Figure 1: Plot from first MUMmerplot run with .contig file

MUMmer_contig

Figure 2: Plot from MUMmerplot run with .contig file, only alignments longer than 100bp

MUMmer_contig_100bp

Figure 3: Plot from MUMmerplot run with .contig file, only alignments longer than 1kb

MUMmer_contig_1kb

Figure 4: Plot from MUMmerplot run with .scafSeq file, only alignments longer than 1kb

MUMmer_scafSeq_1kb

Figure 5: Plot from MUMmerplot run with .scafSeq file and layout and filter option

MUMmer_scafSeq_100_layout_filter

Figure 6: Plot from MUMmerplot with cleaned .config file

MUMmer_contig_cleaned

Figure 7: Plot from MUMmerplot with cleaned .scafSeq file

MUMmer_scafSeq_cleaned

Discussion

At the time that the paper was written, there were only high coverage genomes for 3 bat species and low coverage genomes for 2 bat species available and the last common ancestor to the bat species that they were looking at was 43 million years ago. Because of this, the researches didin't have a references genome to compare their assembly against. Instead they looked at different measures like total scaffold length, longest scaffold, N50, NG50, %N, and Heterozygosity etc. From these different measures they concluded that their genome assemble was a reliable substrate for subsequent genomic analyses.
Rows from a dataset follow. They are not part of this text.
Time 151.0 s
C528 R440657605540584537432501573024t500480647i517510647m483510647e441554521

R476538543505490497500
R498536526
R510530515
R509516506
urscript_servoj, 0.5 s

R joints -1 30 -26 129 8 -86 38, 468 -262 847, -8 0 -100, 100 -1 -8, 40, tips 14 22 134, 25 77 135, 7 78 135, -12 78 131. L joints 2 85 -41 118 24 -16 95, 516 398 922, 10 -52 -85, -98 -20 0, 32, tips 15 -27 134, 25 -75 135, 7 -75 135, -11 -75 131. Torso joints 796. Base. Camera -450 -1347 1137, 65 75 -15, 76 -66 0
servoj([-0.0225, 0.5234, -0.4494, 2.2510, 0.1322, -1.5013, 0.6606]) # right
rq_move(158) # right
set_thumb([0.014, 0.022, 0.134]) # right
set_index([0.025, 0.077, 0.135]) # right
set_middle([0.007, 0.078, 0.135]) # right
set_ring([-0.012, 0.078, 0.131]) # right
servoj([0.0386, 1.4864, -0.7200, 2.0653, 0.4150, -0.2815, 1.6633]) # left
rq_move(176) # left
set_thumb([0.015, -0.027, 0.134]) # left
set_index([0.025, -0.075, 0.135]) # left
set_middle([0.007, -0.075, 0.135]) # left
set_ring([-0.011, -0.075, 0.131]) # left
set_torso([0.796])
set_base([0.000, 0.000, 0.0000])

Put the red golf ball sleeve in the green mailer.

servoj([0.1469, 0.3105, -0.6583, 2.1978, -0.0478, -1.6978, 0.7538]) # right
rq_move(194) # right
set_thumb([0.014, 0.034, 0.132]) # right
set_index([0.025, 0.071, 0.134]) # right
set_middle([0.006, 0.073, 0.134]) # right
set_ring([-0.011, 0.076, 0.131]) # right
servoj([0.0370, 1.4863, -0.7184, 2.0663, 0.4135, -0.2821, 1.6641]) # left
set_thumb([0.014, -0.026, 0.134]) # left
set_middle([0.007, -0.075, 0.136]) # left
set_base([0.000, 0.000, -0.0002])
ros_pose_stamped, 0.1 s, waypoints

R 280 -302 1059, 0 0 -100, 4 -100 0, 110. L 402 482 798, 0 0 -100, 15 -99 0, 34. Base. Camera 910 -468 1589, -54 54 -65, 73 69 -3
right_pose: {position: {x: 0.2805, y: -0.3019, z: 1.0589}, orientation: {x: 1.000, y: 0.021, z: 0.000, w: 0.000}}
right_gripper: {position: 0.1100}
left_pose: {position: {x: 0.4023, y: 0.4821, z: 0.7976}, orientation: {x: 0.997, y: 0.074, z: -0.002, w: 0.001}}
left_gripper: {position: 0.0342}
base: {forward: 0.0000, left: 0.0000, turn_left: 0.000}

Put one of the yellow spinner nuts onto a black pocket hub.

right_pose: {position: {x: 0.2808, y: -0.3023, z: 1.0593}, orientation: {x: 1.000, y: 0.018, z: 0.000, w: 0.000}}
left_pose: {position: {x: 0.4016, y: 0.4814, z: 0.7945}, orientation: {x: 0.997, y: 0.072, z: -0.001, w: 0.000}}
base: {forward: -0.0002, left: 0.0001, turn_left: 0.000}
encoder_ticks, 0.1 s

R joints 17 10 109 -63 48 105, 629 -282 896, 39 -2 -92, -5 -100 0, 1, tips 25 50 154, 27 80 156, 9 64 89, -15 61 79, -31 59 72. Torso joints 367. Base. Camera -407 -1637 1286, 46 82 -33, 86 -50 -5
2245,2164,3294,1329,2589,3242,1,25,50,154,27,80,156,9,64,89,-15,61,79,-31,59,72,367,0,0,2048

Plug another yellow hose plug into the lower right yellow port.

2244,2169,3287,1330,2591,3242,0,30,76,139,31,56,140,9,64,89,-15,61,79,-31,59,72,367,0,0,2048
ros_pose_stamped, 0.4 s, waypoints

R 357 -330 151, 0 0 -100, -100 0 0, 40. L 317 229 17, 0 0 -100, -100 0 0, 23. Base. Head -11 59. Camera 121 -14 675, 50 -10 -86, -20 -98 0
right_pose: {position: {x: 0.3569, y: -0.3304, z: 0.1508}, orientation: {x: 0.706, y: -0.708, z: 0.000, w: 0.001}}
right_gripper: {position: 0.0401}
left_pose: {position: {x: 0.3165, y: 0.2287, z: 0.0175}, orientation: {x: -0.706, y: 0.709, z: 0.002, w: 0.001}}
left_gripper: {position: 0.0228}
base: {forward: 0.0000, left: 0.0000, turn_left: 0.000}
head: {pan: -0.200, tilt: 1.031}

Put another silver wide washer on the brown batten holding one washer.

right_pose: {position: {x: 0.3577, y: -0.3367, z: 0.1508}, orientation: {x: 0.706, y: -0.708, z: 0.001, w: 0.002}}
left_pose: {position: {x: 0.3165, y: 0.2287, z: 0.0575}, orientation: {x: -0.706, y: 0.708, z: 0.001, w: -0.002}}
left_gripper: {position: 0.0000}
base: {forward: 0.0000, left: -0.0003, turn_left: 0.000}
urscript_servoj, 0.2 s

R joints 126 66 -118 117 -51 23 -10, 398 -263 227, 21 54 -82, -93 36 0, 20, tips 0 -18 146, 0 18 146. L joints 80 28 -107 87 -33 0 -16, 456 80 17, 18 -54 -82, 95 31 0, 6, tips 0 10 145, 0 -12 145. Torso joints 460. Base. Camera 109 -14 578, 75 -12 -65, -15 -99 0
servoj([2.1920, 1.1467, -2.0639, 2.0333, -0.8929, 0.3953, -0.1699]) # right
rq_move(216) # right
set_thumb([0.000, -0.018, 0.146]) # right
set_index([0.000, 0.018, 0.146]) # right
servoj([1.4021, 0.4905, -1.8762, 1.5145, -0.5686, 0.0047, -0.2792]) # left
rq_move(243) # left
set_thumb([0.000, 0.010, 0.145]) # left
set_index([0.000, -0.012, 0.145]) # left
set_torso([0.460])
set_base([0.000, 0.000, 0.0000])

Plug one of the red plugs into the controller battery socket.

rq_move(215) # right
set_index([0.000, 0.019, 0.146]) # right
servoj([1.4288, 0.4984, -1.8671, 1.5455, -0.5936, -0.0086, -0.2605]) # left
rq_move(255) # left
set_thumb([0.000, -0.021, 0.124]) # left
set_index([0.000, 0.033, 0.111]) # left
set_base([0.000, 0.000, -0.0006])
In this studie I have used their genome as a reference and assumed that if my assembly look similar to the assembly from the paper, then the quality should be good enough. When the MUMmerplot show a continuous linear graph with slope=1, it means that the assembly and the reference genome look the same which in turn show that the assembly is good. A good assembly means that the reads have been puzzled correctly forming a continuous sequence representing the true genome (assuming that the reference is the true genome sequence). Form the result I could see that only the MUMmerplot from the assembly with the cleaned .contig file gave a linear graph with slope=1 (figure 6). In figure 7, with the cleaned .scafSeq file, I could see that I had many scaffolds that didn't align to my reference. Therefore I decided to continue my analysis with the cleaned .contig file.